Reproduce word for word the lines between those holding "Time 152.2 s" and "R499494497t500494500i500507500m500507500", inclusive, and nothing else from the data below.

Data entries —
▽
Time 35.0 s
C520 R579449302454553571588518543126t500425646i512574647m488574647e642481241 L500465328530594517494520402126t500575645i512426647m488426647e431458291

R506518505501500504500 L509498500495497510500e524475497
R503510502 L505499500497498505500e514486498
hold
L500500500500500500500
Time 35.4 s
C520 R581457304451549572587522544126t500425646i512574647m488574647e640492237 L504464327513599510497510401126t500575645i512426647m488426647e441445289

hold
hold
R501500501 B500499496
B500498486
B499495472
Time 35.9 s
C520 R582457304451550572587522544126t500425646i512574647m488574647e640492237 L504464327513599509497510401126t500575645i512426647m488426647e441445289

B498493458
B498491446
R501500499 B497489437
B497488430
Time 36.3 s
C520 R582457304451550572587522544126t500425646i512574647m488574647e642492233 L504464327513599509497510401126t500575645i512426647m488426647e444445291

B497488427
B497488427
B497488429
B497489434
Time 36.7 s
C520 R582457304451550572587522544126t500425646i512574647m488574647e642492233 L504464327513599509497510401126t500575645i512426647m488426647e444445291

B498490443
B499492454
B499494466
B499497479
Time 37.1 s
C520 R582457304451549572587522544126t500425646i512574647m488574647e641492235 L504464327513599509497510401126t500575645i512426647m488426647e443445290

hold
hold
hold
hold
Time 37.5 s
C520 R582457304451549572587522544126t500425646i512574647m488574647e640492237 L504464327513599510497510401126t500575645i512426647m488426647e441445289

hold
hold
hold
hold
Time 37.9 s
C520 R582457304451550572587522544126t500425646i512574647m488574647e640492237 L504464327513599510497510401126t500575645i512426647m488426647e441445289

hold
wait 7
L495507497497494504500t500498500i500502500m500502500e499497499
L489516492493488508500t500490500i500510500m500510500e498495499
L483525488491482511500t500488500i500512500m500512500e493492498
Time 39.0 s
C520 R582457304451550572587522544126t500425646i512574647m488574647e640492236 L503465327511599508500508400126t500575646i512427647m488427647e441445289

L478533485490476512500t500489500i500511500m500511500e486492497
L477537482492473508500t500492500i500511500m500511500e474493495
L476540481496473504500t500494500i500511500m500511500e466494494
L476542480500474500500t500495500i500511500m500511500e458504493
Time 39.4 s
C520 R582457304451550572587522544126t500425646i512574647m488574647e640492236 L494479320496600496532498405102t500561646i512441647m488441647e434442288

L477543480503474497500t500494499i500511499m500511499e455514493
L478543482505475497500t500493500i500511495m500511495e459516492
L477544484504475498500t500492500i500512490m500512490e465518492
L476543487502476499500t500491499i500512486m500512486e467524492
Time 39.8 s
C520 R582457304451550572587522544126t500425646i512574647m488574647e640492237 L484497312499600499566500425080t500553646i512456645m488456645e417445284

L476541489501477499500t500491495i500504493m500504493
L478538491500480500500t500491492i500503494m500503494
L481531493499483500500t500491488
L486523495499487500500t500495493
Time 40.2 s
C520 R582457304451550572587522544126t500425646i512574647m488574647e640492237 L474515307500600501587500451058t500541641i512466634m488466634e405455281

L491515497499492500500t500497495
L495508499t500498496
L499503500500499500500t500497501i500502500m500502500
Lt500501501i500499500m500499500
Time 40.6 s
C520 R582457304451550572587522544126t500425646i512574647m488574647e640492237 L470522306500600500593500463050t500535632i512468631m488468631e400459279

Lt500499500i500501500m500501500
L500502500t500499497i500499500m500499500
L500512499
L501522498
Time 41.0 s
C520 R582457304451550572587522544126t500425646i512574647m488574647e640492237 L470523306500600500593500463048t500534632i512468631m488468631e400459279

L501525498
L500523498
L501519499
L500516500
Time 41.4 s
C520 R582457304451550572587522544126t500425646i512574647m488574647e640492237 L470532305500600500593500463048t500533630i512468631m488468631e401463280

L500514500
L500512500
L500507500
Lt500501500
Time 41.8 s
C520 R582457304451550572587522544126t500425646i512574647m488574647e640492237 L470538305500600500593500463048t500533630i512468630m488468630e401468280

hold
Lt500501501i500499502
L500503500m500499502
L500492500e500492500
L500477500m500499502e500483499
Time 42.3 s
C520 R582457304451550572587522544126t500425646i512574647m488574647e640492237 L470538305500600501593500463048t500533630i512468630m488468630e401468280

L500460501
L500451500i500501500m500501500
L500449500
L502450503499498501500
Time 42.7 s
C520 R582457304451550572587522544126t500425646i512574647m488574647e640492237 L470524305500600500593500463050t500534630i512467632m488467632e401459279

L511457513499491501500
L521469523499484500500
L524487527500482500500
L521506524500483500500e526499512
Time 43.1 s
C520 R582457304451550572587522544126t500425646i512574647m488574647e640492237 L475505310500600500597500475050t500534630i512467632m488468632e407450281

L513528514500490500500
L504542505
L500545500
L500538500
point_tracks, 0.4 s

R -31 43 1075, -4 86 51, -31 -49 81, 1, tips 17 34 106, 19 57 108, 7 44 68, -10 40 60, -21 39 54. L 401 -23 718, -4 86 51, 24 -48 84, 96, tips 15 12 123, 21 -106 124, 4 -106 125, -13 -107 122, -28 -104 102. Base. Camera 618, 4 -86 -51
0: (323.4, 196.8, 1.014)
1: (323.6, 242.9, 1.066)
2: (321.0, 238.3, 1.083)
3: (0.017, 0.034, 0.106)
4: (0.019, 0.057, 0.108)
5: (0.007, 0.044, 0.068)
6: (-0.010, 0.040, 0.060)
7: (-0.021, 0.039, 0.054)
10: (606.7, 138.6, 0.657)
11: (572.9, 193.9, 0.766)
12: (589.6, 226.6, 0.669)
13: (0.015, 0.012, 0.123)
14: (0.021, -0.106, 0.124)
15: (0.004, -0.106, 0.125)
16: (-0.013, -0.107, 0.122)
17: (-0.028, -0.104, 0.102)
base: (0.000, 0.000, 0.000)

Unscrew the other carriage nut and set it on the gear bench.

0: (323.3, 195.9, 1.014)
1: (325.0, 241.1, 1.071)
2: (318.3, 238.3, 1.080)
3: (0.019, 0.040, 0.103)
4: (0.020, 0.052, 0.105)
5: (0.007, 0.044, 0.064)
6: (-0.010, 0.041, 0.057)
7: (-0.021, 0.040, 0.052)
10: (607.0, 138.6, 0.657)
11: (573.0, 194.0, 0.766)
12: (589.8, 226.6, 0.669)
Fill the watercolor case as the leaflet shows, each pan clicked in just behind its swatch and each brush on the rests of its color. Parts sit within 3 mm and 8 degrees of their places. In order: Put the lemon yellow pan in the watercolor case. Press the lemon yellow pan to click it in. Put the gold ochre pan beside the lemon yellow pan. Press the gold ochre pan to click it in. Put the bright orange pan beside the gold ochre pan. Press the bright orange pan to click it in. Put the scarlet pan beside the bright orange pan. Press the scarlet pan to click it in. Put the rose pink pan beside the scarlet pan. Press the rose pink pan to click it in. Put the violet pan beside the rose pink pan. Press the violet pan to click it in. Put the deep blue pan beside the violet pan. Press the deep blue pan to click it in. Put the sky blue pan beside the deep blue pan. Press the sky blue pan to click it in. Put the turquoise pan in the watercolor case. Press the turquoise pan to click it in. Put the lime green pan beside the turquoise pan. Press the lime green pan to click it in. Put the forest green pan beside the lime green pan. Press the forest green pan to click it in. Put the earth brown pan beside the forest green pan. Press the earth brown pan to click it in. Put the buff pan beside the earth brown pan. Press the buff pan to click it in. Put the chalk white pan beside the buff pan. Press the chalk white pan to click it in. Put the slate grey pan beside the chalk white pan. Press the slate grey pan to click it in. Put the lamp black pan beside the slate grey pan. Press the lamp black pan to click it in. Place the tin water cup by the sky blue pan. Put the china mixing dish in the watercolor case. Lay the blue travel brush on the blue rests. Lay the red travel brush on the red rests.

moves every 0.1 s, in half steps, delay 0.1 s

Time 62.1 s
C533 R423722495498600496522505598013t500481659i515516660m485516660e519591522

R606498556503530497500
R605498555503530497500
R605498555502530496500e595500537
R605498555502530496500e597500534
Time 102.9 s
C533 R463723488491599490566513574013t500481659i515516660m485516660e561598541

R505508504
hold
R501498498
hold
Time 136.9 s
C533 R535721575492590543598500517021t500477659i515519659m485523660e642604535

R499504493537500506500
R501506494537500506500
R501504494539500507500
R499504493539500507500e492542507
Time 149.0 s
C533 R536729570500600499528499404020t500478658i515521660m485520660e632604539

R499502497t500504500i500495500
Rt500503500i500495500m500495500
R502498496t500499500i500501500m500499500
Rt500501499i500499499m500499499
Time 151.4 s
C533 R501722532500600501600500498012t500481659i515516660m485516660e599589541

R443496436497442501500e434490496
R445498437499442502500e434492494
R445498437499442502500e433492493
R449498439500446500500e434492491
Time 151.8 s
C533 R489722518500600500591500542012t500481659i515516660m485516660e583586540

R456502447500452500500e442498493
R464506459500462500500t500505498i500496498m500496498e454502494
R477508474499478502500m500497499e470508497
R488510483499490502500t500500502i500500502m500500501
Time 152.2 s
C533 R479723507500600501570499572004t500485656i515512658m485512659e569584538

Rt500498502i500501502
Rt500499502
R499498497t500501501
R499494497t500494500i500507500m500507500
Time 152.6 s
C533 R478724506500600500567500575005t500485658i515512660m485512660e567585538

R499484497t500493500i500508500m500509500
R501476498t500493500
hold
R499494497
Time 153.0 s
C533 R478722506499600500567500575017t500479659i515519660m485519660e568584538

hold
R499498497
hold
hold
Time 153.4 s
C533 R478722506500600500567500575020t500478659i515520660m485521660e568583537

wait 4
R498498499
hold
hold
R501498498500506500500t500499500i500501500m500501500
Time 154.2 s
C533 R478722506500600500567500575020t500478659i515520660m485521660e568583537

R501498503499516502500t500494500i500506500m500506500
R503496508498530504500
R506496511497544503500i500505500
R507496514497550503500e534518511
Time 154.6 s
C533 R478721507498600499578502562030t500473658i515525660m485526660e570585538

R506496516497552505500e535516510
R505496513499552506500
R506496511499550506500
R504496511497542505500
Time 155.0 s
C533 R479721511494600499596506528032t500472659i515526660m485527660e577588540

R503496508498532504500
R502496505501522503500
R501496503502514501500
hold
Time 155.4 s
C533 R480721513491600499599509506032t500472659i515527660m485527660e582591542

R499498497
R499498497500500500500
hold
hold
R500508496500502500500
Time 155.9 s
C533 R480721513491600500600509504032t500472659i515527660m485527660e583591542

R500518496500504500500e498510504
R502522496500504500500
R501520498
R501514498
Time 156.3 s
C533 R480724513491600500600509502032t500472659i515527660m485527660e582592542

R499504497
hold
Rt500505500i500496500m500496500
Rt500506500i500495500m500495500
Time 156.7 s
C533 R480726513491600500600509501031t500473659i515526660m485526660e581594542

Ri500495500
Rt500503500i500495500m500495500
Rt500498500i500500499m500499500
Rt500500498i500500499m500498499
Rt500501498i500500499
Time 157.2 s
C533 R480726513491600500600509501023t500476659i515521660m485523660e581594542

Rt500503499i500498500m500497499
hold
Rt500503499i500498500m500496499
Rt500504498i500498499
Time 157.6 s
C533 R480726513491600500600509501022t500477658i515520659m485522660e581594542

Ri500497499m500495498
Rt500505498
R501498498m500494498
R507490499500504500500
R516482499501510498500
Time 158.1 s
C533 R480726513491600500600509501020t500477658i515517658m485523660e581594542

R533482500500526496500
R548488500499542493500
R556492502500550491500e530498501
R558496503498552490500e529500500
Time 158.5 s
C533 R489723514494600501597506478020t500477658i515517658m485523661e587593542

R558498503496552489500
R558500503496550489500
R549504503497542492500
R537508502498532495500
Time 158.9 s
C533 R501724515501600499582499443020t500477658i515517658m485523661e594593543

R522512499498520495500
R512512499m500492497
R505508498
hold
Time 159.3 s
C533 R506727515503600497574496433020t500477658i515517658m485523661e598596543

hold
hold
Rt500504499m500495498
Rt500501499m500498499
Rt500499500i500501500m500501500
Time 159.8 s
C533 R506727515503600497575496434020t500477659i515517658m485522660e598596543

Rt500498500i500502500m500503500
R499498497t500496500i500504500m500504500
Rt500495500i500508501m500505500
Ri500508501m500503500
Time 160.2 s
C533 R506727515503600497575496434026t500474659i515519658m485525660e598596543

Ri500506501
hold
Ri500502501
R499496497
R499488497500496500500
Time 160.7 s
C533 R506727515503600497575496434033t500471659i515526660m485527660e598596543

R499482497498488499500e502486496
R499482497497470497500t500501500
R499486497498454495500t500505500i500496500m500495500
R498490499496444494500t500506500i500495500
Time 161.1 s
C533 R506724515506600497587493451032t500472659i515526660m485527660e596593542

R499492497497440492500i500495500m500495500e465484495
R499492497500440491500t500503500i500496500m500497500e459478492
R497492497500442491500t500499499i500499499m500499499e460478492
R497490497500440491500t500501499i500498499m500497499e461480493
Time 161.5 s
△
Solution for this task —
Time 152.2 s
C533 R479723507500600501570499572004t500485656i515512658m485512659e569584538

Rt500498502i500501502
Rt500499502
R499498497t500501501
R499494497t500494500i500507500m500507500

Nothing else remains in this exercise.